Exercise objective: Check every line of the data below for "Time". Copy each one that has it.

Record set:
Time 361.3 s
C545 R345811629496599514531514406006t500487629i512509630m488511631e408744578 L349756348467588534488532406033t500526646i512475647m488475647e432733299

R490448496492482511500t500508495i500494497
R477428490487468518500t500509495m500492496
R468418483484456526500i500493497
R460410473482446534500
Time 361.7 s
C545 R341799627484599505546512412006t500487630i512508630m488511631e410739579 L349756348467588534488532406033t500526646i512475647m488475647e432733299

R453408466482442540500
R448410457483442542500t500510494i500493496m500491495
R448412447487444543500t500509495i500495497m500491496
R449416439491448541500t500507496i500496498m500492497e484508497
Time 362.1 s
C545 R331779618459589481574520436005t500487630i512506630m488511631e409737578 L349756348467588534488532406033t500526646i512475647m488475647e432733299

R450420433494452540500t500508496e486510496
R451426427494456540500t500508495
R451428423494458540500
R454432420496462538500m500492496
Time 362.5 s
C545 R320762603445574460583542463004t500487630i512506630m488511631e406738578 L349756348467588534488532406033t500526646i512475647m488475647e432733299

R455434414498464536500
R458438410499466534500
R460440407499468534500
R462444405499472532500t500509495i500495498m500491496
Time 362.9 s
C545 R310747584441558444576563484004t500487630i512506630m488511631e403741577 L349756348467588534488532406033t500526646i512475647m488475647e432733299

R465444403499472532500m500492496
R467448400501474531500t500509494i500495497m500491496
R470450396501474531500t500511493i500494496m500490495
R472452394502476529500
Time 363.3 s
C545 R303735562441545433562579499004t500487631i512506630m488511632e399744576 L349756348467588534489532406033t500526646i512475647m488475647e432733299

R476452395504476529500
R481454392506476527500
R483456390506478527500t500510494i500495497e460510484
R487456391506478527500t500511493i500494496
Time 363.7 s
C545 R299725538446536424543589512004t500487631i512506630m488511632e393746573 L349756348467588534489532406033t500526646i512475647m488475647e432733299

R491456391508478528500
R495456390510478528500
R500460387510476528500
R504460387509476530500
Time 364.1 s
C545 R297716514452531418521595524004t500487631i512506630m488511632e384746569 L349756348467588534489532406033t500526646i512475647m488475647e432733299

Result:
Time 361.3 s
Time 361.7 s
Time 362.1 s
Time 362.5 s
Time 362.9 s
Time 363.3 s
Time 363.7 s
Time 364.1 s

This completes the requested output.